On January 23, 2003, Gilead caused Acquisition Sub to merge with and into Triangle, pursuant to which Triangle became a wholly-owned subsidiary of Gilead, and each share of Triangle common stock not accepted for payment by Acquisition Sub in the Offer was, subject to appraisal rights, converted into the right to receive $6.00 in cash, without interest. On January 24, 2003, Gilead issued a press release, which is filed as Exhibit 99.2 hereto and incorporated by reference herein, announcing the effectiveness of the merger of Acquisition Sub with and into Triangle.

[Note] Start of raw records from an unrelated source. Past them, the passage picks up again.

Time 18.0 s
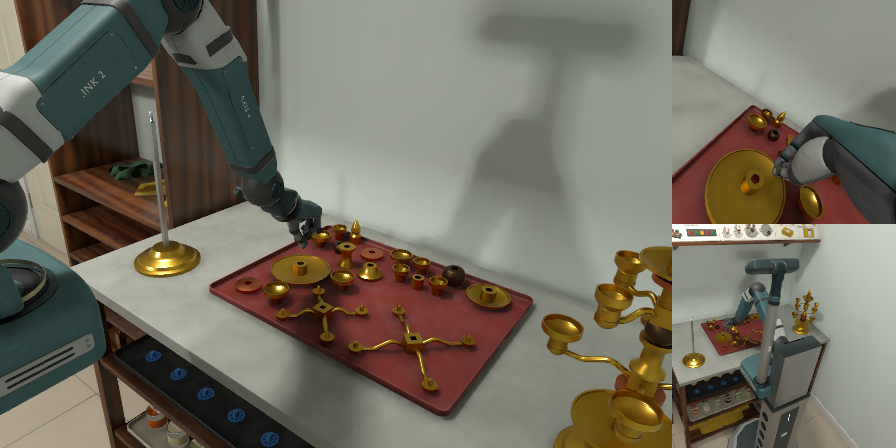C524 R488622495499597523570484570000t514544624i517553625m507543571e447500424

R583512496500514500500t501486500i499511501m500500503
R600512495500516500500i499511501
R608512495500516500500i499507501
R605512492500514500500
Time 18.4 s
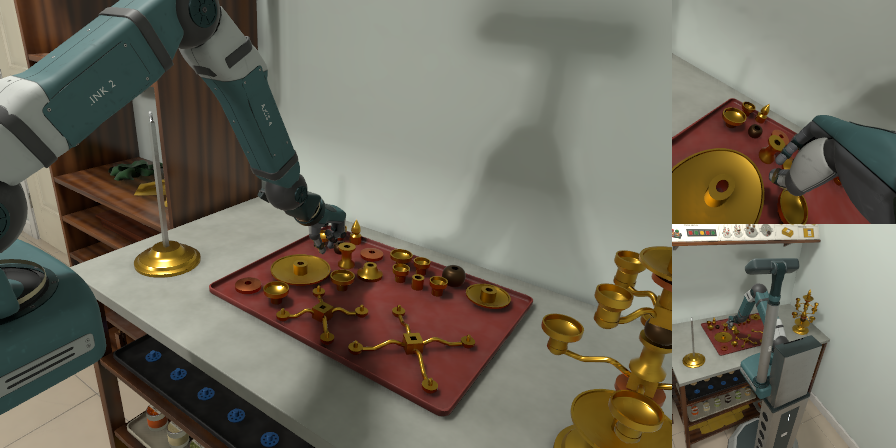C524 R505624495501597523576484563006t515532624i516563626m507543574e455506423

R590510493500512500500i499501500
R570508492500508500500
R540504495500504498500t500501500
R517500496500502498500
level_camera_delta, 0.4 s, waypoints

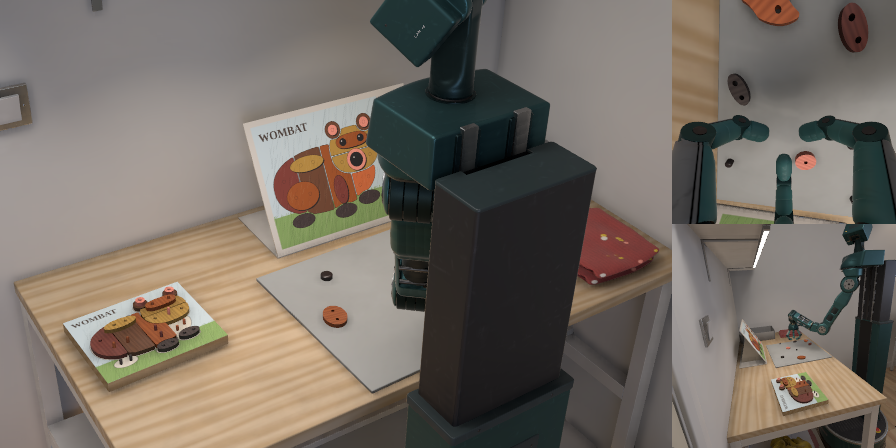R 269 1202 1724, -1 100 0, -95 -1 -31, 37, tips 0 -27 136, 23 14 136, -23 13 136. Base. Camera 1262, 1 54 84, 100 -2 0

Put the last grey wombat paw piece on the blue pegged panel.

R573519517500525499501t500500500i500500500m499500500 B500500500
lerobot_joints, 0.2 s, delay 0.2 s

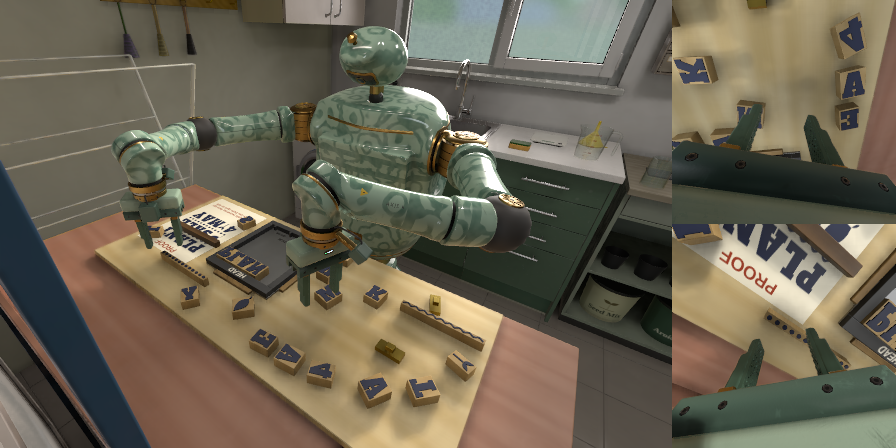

(b) Both Gilead and Triangle are pharmaceutical companies active in the development and commercialization of antiviral drug candidates.
ITEM 7. FINANCIAL STATEMENTS AND EXHIBITS
(a) Financial Statements of Businesses Acquired:
The financial statements of Triangle required by this item will be filed by amendment to this Current Report on Form 8-K as soon as practicable, but no later than 60 days after the date this Current Report on Form 8-K is required to be filed.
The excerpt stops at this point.